A squash ball machine is a mechanical device that automatically throws out squash balls at different speeds and angles. Its main purpose is to help players to develop their ball hitting technique.

==Overview==
The features of squash ball machines are modeled after the rules of squash and the constituency of squash balls.

Squash is a ballgame that is played by hitting a ball with a racket against a wall, similar to a backboard, so that the ball bounces off the wall. The opponent player has to hit the ball back against the wall without letting the ball bounce more than once. The game can be played either by two people (the "singles" version), or by four people (the doubles version), in either a smaller court (singles and softball doubles) or a larger one (hardball doubles).

The balls used in squash are small rubber balls that can differ in terms of diameter, weight and softness. These features determine the speed and bouncing amplitude of the ball, with softer balls being generally slower than the harder balls. The temperature of the ball also affects the amount of bounce: the warmer the ball, the more it bounces. Because cold squash balls have little bounce, the squash balls are hit multiple times at the beginning of a game to warm them up. It also means that a game becomes gradually faster as it advances and that softer balls may be too slow to be used in colder climates.

==Design==
Because squash balls bounce with different amplitude and frequency depending on their temperature, squash ball machines need to encompass this feature and allow for heating the balls first to give the right feel. The heating system makes squash ball machines different from tennis ball machines which only pump out balls at different speeds and angles.

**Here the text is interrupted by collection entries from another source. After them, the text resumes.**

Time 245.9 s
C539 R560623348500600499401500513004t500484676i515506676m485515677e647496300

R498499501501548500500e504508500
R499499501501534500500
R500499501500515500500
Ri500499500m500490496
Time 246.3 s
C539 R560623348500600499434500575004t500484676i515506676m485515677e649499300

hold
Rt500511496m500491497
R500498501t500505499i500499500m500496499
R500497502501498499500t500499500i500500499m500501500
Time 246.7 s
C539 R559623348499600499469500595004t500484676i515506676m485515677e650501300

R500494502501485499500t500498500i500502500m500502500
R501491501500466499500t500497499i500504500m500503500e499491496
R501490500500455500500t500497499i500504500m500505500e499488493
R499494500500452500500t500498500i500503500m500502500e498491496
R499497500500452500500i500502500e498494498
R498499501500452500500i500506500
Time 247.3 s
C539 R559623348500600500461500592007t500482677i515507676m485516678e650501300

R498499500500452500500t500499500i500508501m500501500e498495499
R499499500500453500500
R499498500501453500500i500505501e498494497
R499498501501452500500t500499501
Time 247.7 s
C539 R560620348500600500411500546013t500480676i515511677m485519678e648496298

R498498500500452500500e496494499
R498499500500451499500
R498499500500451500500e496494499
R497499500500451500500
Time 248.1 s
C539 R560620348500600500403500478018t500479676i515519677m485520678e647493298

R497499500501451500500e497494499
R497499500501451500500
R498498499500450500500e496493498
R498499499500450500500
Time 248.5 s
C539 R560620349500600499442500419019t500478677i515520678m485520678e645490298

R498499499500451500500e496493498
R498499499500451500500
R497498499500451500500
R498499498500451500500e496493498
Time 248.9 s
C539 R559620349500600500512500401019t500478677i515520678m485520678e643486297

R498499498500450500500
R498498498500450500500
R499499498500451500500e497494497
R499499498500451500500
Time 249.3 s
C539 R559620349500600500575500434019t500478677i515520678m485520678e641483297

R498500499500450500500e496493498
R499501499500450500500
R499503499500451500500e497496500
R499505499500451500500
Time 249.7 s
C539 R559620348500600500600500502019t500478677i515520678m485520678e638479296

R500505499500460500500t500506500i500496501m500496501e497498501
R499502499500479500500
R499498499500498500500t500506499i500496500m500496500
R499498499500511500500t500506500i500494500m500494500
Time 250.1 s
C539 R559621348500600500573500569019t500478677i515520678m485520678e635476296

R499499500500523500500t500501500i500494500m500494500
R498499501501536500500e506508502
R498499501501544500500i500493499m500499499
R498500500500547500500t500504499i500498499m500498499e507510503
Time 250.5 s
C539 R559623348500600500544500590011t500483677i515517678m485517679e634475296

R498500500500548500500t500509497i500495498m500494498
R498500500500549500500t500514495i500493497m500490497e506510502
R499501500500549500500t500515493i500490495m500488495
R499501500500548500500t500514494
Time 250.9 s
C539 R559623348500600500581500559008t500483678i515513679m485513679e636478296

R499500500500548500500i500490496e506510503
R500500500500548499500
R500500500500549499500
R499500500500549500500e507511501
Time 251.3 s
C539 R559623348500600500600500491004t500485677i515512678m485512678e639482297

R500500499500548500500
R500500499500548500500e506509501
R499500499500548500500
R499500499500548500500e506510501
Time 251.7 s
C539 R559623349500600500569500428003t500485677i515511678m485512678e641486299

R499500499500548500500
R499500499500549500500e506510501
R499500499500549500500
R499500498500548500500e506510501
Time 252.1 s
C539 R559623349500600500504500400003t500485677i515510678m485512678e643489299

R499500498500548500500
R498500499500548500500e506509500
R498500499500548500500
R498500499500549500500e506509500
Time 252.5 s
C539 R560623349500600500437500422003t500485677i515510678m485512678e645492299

The heating function of the machine can be turned down or off, e.g. for slower balls in beginner practices. In higher-end machines, the heat is thermostatically controlled to automatically keep the balls at game temperature.

The currently available models have ball capacities of 50-60 balls. Both ball speed range and ball frequencies are adjustable and vary from 30 to 150 km/h and 1.5-12 balls per second, respectively, with the .75 second interval suitable for quick volleys and 10 second interval for other strokes. Changing the speed and frequency of the ball coming out of the machine is intended to help the player to visualize real-game situations where the ball does not always come back into play at the same speed. The adjustable speed is also useful for increasing the speed as the player becomes more skillful.

The machines have different modes and functions for practicing forehands and backhands, fixed, random, decay, interval training, vertical swing, lob and drop. They are powered by electrical AC and DC power supplies and can be controlled remotely. Protective eyewear is recommended while using the machine.

Squash ball machines cannot be used for squash tennis which is played with tennis balls that are considerably bigger than squash balls.

==Uses==
Squash ball machines are used as training aids both by solo players and by coaches in squash practices.

Individual players use the machine as a feeding (serving) device in the absence of other players to practice their swinging technique and to develop footwork and timing.

In connection with coaching, the following benefits have been mentioned:
- The use of the machine leaves the coach free from feeding the ball and allows closer observation of the student from different angles.
- The coach is able to demonstrate correct technique more frequently and effectively by doing alternate hitting with the student, with the coach hitting and the student trying to imitate the swing.
- The machine allows the coach to physically manipulate the students' swing, by holding the racket in the correct position.
- It allows for realistic hitting angles and positions, and to establish a continuous rhythm of play. Continuous, flowing practices are more enjoyable for the student, however they often result in an unrealistic hitting angles. For example when feeding for a drop volley, coaches often stand in a position in front of the pupil. If the coach is skillful then this allows the practice to flow and be continuous, but unfortunately means the pupil is learning to hit the ball short off of a drive from the front court with their opponent in front of them - when in the game this shot is almost always played off of a length ball with the opponent behind. With a machine, coaches can set up continuous practices that are always using realistic angles and positions.
- In a group practice, the coach is able to give advice specific to one player without having to stop the practice for other students, something he would have to do if he were the one doing the feeding.
- If used in combination with a drilling partner, the ball machine can be used to develop front-court tactics.
- Students acquire technique more easily if they are able to learn in rhythm. The machines allows for a continuous rhythm to be established. The student can miss, miss-hit, or hit the ball down/out and the next ball will still arrive in the rhythm that has been set. Without the machine the rhythm is broken while the misdirected ball is fetched.

==Limitations==
The main limitation of the ball machine is the same as its main benefit, that of excluding a human partner. Because competitive games are played against another person, the singular use of the machine would mean that a player would not learn to anticipate and react to the movement of the ball from the opponent player based on "pre-impact cues" that precede the time the ball is struck, missing valuable time for planning his or her own response, and would not develop tactical skills. Because balls that are thrown by the machine are independent of player's own strokes, the player would also not develop self-reflection and awareness about his or her role in directing the game.